Yep, that's the way we did it

Yep, that's the way we did it in Database school!  We started with the diamond-oval-square layout [I think it's 'flowchart" layout, and it's really good for mapping through a maze] and then converted it to ERD format as informaiton in tables.  The ERD works wonders when you go to converting your chart into tables, as it helps organize the tuples.

I wish i had my instructor's skill, he could have this site knocked out [from a simple blank textpad file] to a finished product [interactive website complete with priveleges and a number of pages for alternative viewing parameters in under an hour.  And the whole time he'd tell us how easy it was.  Meanwhile, we were sitting there with our jaws ajar, watching in horror at how far we'd have to go to get where he was.

The main strength of the ERD is that the relationships are stated with the tables - that is, one issue has many articles, but one article has only one issue - unless it is published more than once - I've run into this situation!  One user had one account...and so forth.

From the table format, you can then ssign primary keys, alternate keys, and other improtant database information that really isn't as important for the end user, but vital for the topend database engineer.

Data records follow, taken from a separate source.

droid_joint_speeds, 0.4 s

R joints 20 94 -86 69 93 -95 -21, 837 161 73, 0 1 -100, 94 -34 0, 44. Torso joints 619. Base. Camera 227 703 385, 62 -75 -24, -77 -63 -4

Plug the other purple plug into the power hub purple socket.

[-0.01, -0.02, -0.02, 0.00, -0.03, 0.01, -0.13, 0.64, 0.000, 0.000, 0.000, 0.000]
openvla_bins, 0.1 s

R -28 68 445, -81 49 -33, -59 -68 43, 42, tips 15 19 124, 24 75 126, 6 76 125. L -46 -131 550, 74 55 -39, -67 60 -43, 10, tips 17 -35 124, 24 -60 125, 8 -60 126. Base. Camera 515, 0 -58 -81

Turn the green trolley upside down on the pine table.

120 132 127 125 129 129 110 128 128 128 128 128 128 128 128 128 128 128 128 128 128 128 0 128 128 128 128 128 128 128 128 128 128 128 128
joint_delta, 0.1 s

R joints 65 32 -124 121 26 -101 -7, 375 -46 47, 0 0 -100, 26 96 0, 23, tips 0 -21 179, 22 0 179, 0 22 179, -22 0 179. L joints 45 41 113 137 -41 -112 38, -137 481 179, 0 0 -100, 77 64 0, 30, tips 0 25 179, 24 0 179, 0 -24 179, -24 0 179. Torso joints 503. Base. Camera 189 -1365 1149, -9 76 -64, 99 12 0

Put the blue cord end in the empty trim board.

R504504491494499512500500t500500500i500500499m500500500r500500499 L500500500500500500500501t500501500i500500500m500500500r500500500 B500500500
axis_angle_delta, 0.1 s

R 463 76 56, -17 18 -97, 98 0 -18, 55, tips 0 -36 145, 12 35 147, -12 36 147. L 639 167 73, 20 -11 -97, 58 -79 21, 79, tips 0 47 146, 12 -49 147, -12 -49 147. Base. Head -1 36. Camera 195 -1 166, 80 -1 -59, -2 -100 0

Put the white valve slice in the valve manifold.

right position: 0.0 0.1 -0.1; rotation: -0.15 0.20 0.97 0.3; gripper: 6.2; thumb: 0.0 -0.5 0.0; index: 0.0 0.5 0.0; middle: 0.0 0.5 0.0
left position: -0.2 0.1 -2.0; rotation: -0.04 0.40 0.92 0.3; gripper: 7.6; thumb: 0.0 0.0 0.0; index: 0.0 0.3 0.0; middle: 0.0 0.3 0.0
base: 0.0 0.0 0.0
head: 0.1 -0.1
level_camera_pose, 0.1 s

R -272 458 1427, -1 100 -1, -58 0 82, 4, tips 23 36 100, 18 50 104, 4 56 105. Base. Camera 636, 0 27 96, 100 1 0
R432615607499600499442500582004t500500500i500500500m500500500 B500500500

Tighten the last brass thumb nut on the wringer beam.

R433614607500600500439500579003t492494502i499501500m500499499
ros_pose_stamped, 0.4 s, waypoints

My favorite database, by the way, is excel.  One table, infinite in both directions [almost], and every field has infinate length [almost].  Ten seconds through Access [ugly program] and you can suck those tables out of excel and pump them into access, and from there, you can pump them into an SQL environment on an Apache server, where life gets so much easier once Access no longer exists!  At least, that's my take!  You probably are very familiar with all of this already, but...sigh, I miss grad school for this class.  It was a lot of fun!

 

 

---------------------------------------------------------------------------------------------------------

Benny's Index or Somewhere Chasing Rabbits

jwhitten's picture

Gender / Homographs / Location Algorithms

Perl has modules for that sort of thing, plus the soundex and other algorithm you mention. Check out CPAN.ORG for more info:

Text-GenderFromName

Lingua::EN::Inflect

(Just to point out a couple. Granted the first one is recent, but I'm pretty sure I've used an earlier version of it, or something like it a couple of years ago on a project).

 

John

Modeling the South Pennsylvania Railroad ("The Hilltop Route") in its final days of steam. Heavy patronage by the Pennsy and Norfolk & Western. Coal, sand/gravel/minerals, wood, coke, light industry, finished goods, dairy, mail and light passenger service. Interchanges with the PRR, N&W, WM and Montour.

My favorite database, by the

My favorite database, by the way, is excel.  One table, infinite in both directions [almost], and every field has infinate length [almost].  Ten seconds through Access [ugly program] and you can suck those tables out of excel and pump them into access, and from there, you can pump them into an SQL environment on an Apache server, where life gets so much easier once Access no longer exists! 

Seems a bit convoluted. Do you put all your data into Excel and then process it through to the SQL environment? How do you handle entry of new records and corrections on the existing ones?

I use a data entry/edit screen, an HTML page generated by PHP, where everything goes right into SQL.

Rod

Rod Goodwin
IndexGuy
Skype: IndexGuy1

Developer and moderator of The Railroad Index,
the most effective model railroad index on the Internet!

 

There's two ways to add data

There's two ways to add data to a database:

You can use the "add a record" feature to add one record, one at a time.  You can program this same feature to load the record you wish to edit, and eidt the records, one record at a time.

Alternatively, you can load the records uing a batch file - essentially a set of data in an organized format.  Excel provides data in this manner - or at least, access does. 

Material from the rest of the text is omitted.